Early Developmental Accident

But when do the epigenetic changes leading to BWS and SRS occur? It seems they happen early in development, after fertilization, according to Feil. “In most SRS patients, the DNA methylation loss at the H19 ICR does not affect all blood cells. Similarly, fibroblasts derived from tissues show mosaic methylation loss.” This observation suggests that the methylation loss did not occur in the sperm, as all cells would otherwise show a homogeneous loss of methylation.


For BWS, whether due to a loss of methylation at KvDMR1 or a gain at the H19 ICR, the epigenetic alteration likely occurs early in embryonic development. However, the possibility of it happening in the germline, during gamete formation, cannot be ruled out.


Studies on monozygotic twins strengthen the hypothesis of an early embryonic event. In identical twins originating from a single egg that splits, one twin can have SRS while the other remains healthy, indicating that the epigenetic transformation occurred after the embryo split. Similar observations have been made in BWS-affected twins, where one twin may have BWS due to KvDMR1 methylation loss while the other does not.


X Chromosomes Implicated

“In collaboration with Neil Brockdorff from London, we tested this hypothesis using XX undifferentiated mouse embryonic stem (ES) cells. In various XX ES cell lines where both X chromosomes are active, we observed numerous hypomethylated DNA sequences. We examined the methylation status of H19 and KCNQ1 imprinting control regions. The paternal H19 ICR was hypomethylated—normally methylated—while KvDMR1 was hypomethylated, usually methylated on the maternal allele.

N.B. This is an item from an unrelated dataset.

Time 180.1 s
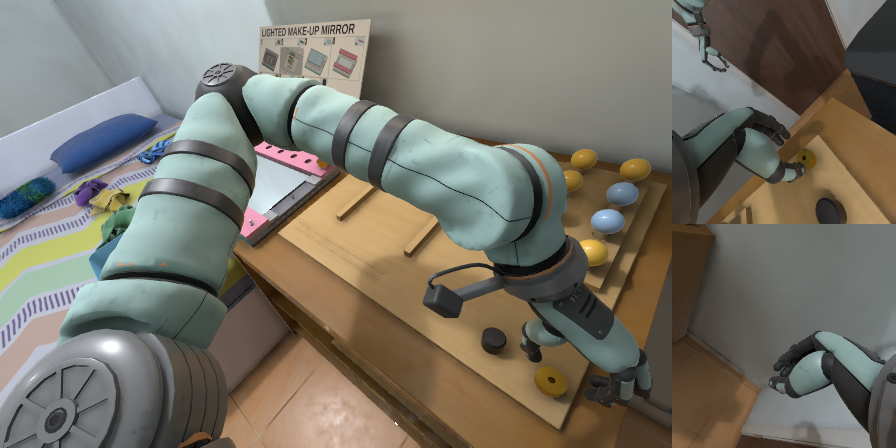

This hypomethylation was associated with decreased levels of DNA methyltransferases Dnmt3a and Dnmt3b. After in vitro differentiation, these cells did not regain their normal methylation status at these ICRs” (Zvetkova et al., Nature Genet, 2005).


Varied Phenotypes

Does the SRS phenotype vary depending on the timing of the methylation loss at the H19 ICR? If it occurs early, most or all cells are affected. If it occurs later, fewer cells are affected. Indeed, there is a correlation. In patients with the full SRS spectrum, complete methylation loss is observed in this region, whereas mosaic individuals have a milder syndrome.


A Maintenance Problem

If imprinting alterations responsible for BWS and SRS occur early in embryonic development, they were not present in the egg, indicating an issue in imprinting maintenance. This process, involving the upkeep of chromatin methylation and associated protein modifications, remains largely a mystery.


A similar issue arises in embryonic stem cells and embryos extracted from their natural environment and cultured in vitro. After IVF with intracytoplasmic sperm injection (ICSI), BWS and SRS frequencies increase, though the causal mechanism remains unknown. These manipulations may predispose to epigenetic instability in imprinting control regions.

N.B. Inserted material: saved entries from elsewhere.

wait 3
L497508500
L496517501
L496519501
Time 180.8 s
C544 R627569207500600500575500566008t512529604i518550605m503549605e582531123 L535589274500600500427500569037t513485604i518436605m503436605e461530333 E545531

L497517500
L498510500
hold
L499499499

Understanding allele-specific methylation maintenance at ICRs is essential for grasping the etiology of disorders like SRS and BWS. This research currently occupies part of Robert Feil’s team. “We are particularly interested in the role of histone methylation in this mechanism. Alexandre Wagschal, for example, is trying to identify which histone methyltransferases are involved by using knockout mice.”